Re: [R] 'From' and 'to' arguments in panel.abline
On 8/13/07, Sébastien [EMAIL PROTECTED] wrote:
Dear R-users,
The help does not give much details on the use of the arguments 'from'
and 'to' in the panel.abline function.
Not surprising, since panel.abline doesn't actually have arguments
called 'from' and 'to'.
I have looked in the archives but
did not find how to implement them. My different tries failed miserably.

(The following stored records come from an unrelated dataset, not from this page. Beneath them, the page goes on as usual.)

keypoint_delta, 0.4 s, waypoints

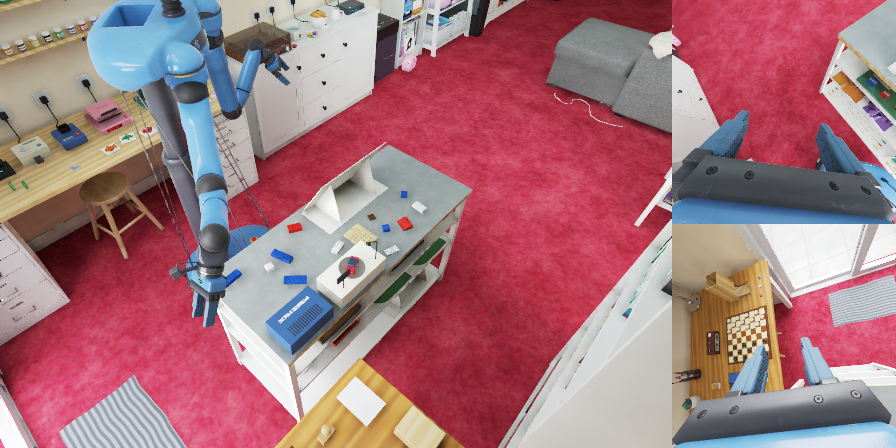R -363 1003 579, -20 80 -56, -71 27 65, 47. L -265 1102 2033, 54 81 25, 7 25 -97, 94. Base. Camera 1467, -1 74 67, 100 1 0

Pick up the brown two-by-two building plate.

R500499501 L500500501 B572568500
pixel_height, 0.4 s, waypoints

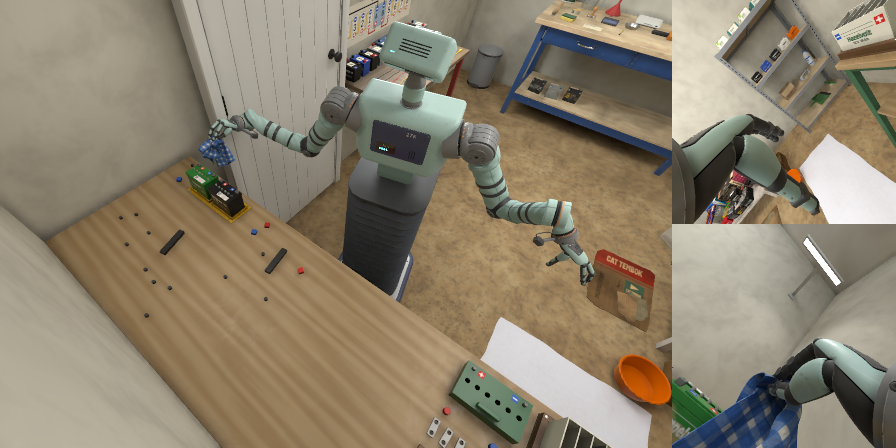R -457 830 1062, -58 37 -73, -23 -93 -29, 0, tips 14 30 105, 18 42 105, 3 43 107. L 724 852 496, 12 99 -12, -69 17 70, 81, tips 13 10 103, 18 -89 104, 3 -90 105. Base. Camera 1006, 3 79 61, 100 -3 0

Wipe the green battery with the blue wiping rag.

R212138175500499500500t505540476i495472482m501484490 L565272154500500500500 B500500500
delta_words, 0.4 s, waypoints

E.g, the following code doesn't seem to work, in a sense that the line
is not limited to the (0,10) range.
Do these arguments really apply to panel.abline?

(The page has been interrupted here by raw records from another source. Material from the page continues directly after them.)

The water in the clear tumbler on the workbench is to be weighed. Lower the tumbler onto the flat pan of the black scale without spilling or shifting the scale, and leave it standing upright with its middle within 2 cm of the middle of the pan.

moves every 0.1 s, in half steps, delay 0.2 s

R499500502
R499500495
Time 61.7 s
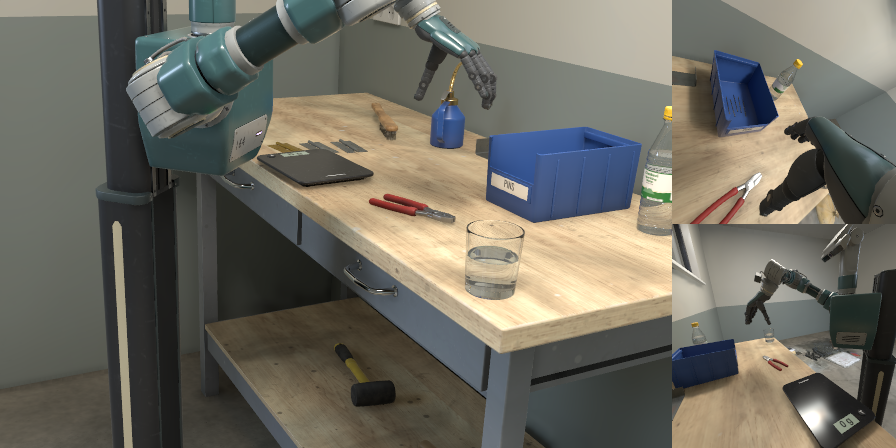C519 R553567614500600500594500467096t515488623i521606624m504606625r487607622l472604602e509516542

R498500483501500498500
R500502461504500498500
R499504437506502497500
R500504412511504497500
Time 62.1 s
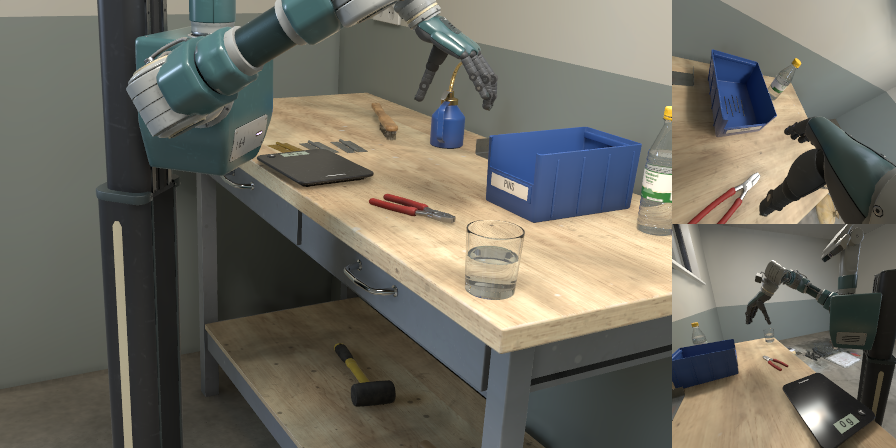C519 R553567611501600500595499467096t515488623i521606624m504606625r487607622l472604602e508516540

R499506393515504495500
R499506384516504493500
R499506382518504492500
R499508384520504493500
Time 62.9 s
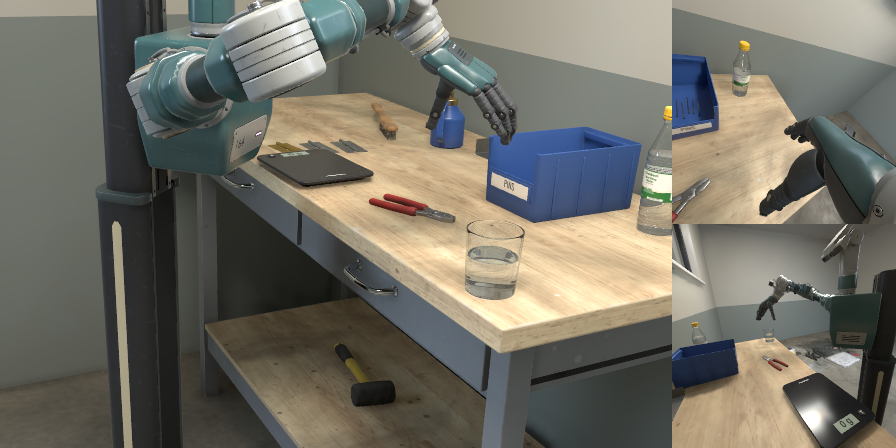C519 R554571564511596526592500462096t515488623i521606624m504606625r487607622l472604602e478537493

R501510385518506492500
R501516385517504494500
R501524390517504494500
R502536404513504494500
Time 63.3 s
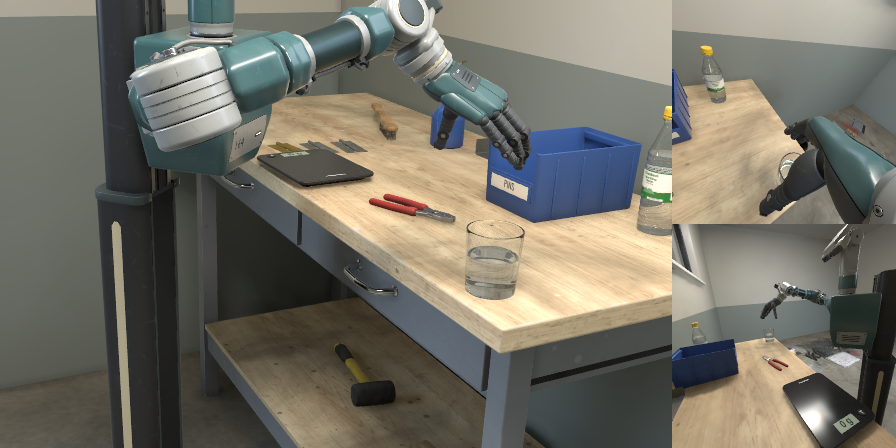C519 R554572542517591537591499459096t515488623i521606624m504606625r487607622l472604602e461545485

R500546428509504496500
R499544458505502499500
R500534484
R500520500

No, they do not. It is common to have many functions documented in one
help page, and you need to look at the usage section (near the top) to
figure out which arguments are releant for which functions. The help
page has:
Usage:
panel.abline(a = NULL, b = 0,
h = NULL, v = NULL,
reg = NULL, coef = NULL,
col, col.line, lty, lwd, type,
...)
panel.curve(expr, from, to, n = 101,
curve.type = l,
col, lty, lwd, type,
...)
etc. If you want to limit the range, use panel.curve, e.g.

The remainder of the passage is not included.